Due torri veneziane – costruite dalle famiglie Crispi e Bardani durante il periodo del Ducato dell'Arcipelago dell'isola – si ergono ancora sopra il villaggio e possono essere ammirate dalla strada, conferendo all'abitato un'aria fortificata e autosufficiente che non si ritrova nella Naxos costiera.
Come arrivare
In auto, Apiranthos dista circa 40 minuti dalla città di Naxos lungo la principale strada interna che attraversa Filoti. Seguite prima le indicazioni per Filoti, poi proseguite verso est e in salita in direzione di Apeiranthos. La strada è asfaltata e ben tenuta, anche se stretta in alcuni tratti attraverso il centro del villaggio. All'ingresso del villaggio, prima dell'inizio dei vicoli di marmo pedonali, è disponibile un parcheggio limitato.

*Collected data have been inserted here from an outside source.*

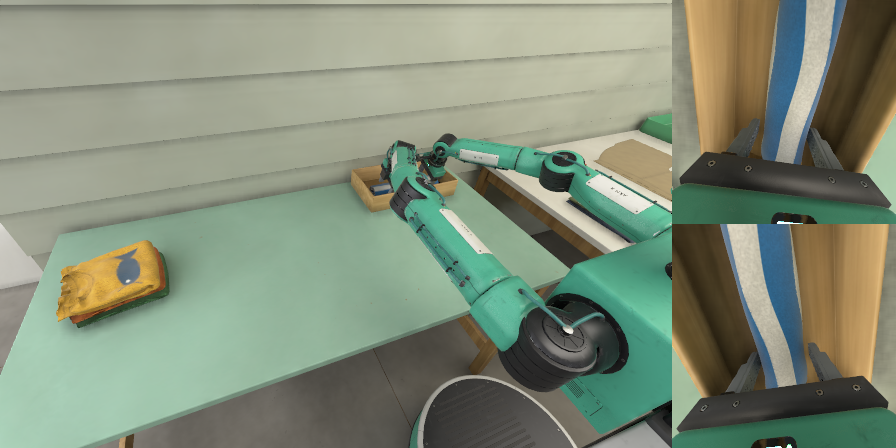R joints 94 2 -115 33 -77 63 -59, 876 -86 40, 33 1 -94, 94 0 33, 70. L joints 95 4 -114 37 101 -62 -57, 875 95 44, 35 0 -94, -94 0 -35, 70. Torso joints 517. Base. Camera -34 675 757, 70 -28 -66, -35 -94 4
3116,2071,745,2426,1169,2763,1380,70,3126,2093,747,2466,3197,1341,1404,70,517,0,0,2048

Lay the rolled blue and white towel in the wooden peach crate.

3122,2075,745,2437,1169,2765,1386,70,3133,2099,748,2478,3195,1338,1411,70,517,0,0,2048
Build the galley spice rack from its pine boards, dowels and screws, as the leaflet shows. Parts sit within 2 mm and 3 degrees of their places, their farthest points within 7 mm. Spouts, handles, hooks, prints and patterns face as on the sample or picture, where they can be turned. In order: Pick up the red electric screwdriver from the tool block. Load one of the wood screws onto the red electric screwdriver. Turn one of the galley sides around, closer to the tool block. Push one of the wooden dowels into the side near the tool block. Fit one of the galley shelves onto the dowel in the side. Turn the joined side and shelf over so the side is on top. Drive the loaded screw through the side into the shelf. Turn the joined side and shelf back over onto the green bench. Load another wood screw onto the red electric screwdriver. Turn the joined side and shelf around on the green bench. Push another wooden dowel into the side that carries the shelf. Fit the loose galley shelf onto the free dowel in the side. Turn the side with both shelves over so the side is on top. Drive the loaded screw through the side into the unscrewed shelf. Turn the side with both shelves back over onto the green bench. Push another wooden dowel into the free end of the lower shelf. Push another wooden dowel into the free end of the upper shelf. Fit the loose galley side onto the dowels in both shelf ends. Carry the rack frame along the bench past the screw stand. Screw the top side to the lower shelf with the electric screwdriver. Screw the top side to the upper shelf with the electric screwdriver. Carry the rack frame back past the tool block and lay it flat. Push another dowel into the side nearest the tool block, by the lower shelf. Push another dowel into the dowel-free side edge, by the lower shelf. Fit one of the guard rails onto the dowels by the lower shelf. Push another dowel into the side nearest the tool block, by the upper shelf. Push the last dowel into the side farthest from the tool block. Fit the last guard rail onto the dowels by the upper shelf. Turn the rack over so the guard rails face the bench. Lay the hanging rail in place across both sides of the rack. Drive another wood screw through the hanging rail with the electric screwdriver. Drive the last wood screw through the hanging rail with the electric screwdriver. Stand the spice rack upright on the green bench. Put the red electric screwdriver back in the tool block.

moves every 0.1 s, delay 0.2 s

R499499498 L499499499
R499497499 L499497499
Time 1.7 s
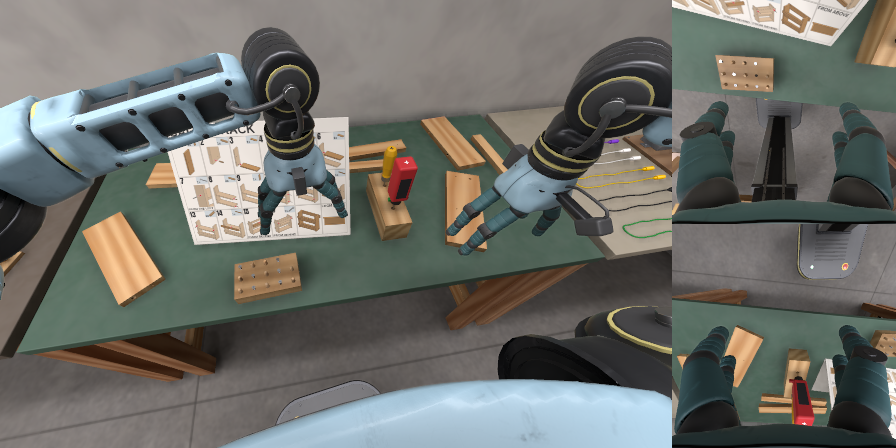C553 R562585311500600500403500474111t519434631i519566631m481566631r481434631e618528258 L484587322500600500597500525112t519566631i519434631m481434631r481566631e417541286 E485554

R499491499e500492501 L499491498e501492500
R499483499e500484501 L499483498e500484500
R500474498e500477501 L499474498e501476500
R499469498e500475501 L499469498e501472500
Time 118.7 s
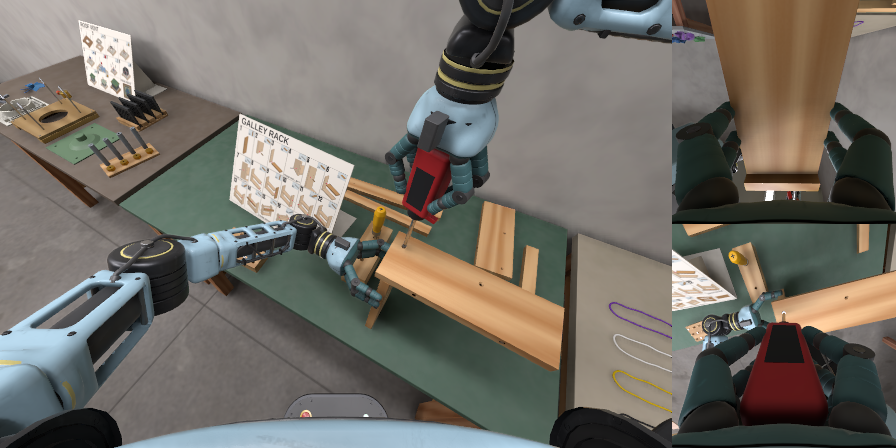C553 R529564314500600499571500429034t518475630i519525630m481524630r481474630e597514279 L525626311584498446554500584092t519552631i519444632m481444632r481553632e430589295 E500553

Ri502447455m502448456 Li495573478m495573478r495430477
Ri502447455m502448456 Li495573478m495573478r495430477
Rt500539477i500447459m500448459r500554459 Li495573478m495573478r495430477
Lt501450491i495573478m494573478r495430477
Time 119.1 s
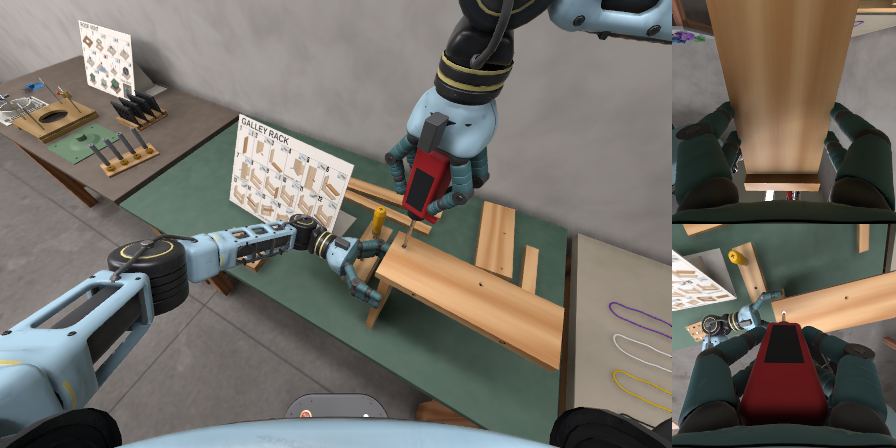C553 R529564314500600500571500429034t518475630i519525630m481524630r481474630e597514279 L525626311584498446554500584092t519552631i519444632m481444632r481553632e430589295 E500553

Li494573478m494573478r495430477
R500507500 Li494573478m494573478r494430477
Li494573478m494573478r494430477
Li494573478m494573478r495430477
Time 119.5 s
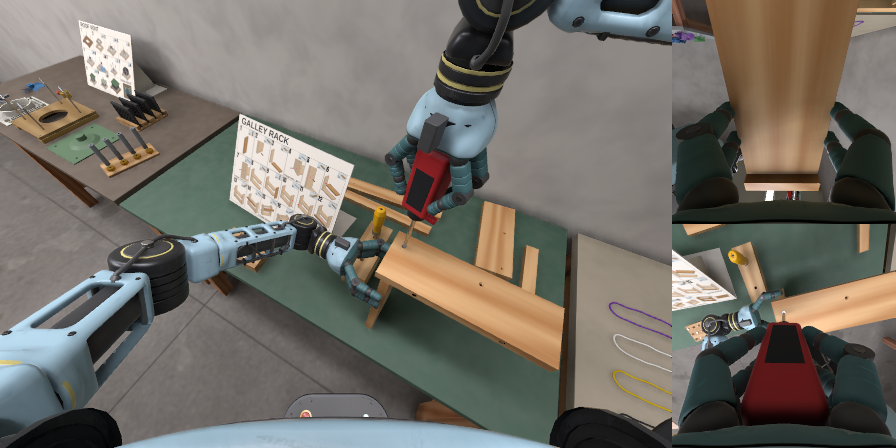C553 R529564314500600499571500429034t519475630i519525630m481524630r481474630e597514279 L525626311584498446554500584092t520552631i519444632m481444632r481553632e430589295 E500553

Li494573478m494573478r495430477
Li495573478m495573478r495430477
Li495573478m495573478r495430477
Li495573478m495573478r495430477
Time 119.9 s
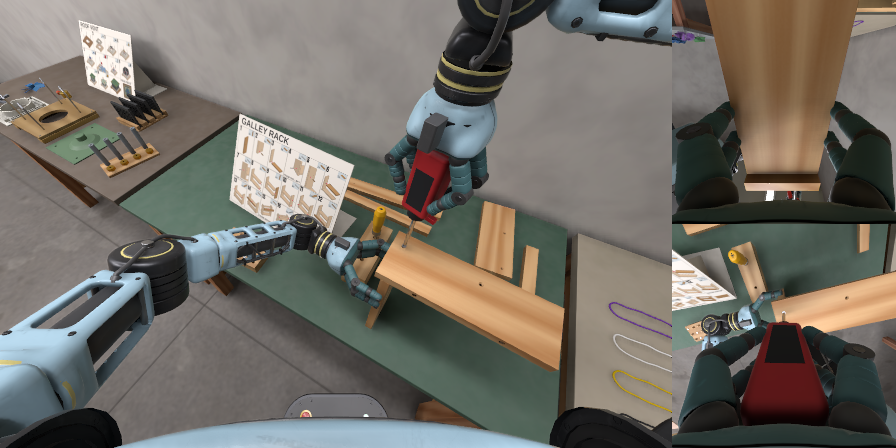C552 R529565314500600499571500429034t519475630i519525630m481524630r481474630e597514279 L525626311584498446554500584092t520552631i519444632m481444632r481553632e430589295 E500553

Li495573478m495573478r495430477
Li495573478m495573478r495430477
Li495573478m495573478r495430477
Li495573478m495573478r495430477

Il servizio di autobus KTEL collega la città di Naxos ad Apiranthos, con partenze dalla stazione principale degli autobus vicino al porto. Le corse sono meno frequenti rispetto alle linee costiere, quindi controllate l'orario in vigore prima di partire e organizzate di conseguenza il viaggio di ritorno. Il tragitto in autobus dura circa un'ora e segue un suggestivo percorso di montagna.
Non esiste alcun accesso diretto via barca o traghetto; Apiranthos è una destinazione esclusivamente dell'entroterra.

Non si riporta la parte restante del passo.